Flávia ficou quieta alguns segundos o observando.
— Eu ia falar à vontade, mas mais à vontade do que você está, impossível. — Ela balançou a mão, virando de volta para o armário.
— Mais à vontade só se eu tirasse minha roupa — brincou ele.
— Não sei se esta é uma visão que eu gostaria de ter numa hora dessas. — Flávia continuou na brincadeira. — Vou tomar banho e sair. Na hora que você acordar, bate a porta e deixa a chave embaixo do capacho lá no corredor.
— Beleza. — Ele levantou a cabeça. — Valeu por ontem — disse, um pouco sem graça.
— Imagina.
Felipe ainda a observava, e Flávia ia sair do quarto quando ele a chamou.

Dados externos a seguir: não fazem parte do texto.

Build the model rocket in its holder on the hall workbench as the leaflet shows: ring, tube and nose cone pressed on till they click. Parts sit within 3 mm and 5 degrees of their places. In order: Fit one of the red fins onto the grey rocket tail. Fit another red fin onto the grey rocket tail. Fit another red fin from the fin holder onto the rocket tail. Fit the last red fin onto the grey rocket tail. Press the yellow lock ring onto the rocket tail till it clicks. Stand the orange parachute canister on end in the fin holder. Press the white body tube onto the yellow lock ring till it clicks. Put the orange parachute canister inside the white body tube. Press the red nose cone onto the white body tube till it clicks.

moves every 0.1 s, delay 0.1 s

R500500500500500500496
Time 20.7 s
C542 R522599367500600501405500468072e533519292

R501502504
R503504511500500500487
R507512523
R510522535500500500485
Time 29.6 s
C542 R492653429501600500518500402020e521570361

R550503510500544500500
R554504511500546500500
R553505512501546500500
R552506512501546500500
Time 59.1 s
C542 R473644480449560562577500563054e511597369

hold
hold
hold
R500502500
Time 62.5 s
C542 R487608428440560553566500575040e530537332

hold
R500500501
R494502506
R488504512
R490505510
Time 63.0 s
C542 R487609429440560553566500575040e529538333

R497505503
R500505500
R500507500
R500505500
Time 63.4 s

— Vai ter revanche na sinuca hoje?
— Hoje vou até a casa do Gustavo estudar.
— Estudar na sexta-feira de noite?
— Estou com umas dúvidas de Cálculo. Ele não vai fazer nada hoje, então vou lá.
— Hum... — disse Felipe maliciosamente.
— Ai, nada a ver. Ele é tão meu amigo quanto você. Não rola nada.
— Você não tem de me dar explicação.
— Eu sei. Nem sei mesmo por que estou explicando. — Flávia foi em direção ao abajur, mas Felipe segurou sua mão antes que ela desligasse a luz.
— Revanche amanhã?
— Amanhã vou jantar na casa da Sônia, a minha vizinha.
— Você está fugindo. Está com medo!
— Medo? Eu? Vai sonhando! Você que perdeu da última vez.
— Nem sempre a gente perde, nem sempre a gente ganha.
— Vai dormir. A manhã não te faz muito bem. — Ela apagou a luz, mas antes de sair do quarto, Felipe falou alto:
— Você bem que podia trazer café da manhã na cama para mim, né?
Ela não respondeu. Apenas fechou a porta do quarto, e ele já sabia que não ganharia nada.
Flávia foi para o banheiro e escovou os dentes. Entrou debaixo do chuveiro e deixou a água quente cair por todo o corpo. Ainda estava cansada, havia dormido mal, divindindo a cama com Felipe, que era grande e espaçoso. Terminou o banho, se enxugou, colocou a roupa e depois ajeitou os cachos ruivos, para que não ficassem muito rebeldes ao longo do dia. Foi direto para a cozinha comer algo antes de ir para a universidade. Entrou no quarto para pegar sua bolsa. Felipe já dormia, ela percebeu que ele nem notou sua presença lá. Passou no outro quarto, seu escritório, pegou os cadernos e foi para a sala. Antes de sair, pegou o livro de Sônia em cima so sofá. Como ia chegar cedo à UFV, haveria tempo para uma leitura antes da aula.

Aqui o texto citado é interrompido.